The Omicron Variant

Some Bad News and Some Better News

As I follow the research on the SARS-CoV2 pandemic it seems like an endless line of new data to sort through as we are midway through the third year of this.  The latest data is some bad news and some better news.

The “bad” news is that slower surge of the omicron variant continues with now over 1,190,000 cases that have occurred in the U.S.  An interesting new piece of data comes from the U.K. where the surge in this variant began earlier than in the U.S.  This “some better news” is that the population who develops long COVID with the omicron variant is less than half that seen with the delta variant.

The study followed 41,361 persons infected with the delta variant and compared the long COVID rate to 56,000 persons infected with the omicron variant.  While the former resulted in 10.8% with long COVID, the omicron variant group had a 4.5% rate.  While this rate is less than half that seen with the delta variant, this still equates to 53,550 persons in the U.S. developing long COVID.

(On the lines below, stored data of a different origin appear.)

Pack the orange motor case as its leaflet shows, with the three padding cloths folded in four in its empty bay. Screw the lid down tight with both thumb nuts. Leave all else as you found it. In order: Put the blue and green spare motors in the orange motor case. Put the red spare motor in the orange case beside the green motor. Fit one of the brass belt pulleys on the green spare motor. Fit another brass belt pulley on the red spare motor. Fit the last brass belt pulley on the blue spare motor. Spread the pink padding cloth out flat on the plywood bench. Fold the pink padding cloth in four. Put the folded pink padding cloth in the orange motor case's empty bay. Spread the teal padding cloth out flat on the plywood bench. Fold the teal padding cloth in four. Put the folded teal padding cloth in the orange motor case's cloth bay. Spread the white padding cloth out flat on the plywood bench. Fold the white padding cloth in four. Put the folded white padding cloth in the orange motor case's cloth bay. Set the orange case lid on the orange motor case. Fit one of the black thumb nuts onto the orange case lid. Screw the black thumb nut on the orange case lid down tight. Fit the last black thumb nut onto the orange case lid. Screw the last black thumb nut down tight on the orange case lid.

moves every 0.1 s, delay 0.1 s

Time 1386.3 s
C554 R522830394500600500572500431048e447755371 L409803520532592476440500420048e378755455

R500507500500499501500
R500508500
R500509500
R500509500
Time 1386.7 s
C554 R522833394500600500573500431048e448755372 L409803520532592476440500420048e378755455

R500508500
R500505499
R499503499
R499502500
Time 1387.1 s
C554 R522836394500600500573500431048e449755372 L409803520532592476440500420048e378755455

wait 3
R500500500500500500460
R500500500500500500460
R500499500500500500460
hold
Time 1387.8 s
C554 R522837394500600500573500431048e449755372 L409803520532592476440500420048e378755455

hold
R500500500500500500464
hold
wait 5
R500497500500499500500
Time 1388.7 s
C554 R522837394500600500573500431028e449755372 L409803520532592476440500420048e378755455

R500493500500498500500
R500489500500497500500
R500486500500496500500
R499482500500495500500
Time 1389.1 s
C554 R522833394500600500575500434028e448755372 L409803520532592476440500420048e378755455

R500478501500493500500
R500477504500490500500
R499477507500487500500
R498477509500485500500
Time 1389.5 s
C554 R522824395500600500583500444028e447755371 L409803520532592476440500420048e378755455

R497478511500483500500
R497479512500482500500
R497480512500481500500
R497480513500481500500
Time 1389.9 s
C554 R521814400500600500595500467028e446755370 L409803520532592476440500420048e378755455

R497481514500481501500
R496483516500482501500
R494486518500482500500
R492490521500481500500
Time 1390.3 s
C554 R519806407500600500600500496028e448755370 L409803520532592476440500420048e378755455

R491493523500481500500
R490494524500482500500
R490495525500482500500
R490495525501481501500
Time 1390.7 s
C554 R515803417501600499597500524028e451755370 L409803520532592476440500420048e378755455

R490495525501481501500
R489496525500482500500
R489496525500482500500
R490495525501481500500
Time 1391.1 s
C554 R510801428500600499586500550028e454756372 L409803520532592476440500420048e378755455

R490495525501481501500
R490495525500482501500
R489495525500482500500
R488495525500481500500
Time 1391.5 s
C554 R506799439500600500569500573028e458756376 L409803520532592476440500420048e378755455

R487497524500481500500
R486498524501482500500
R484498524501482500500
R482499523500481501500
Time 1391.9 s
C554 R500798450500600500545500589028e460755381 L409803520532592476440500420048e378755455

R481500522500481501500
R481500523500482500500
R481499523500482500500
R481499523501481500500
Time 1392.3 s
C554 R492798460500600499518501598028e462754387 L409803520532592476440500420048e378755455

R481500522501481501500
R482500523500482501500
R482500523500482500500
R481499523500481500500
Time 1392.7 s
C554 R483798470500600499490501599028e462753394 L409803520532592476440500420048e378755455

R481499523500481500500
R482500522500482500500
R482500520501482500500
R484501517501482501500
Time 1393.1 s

Viruses mutate in what is thought to be an attempt to do an end run around the hosts immune defenses to allow it to populate and find more “hosts”.  Sometimes these mutations give up one trait to pick up a new one as the omicron variant did becoming more adept at spreading but causing less severe disease generally.  Along with that, the omicron variant seems to be less likely to cause long COVID.

As we discussed in the blog Long Covid-19 Symptoms, long COVID is associated with failure to turn off the inflammatory response that the body initiates to fight the virus.  Once the virus is resolved, inflammation should resolve but in long COVID it seems not to resolve.  Fortunately, there are many natural therapies that can help resolve the inflammation and help regeneration as is needed in long COVID neuropathy.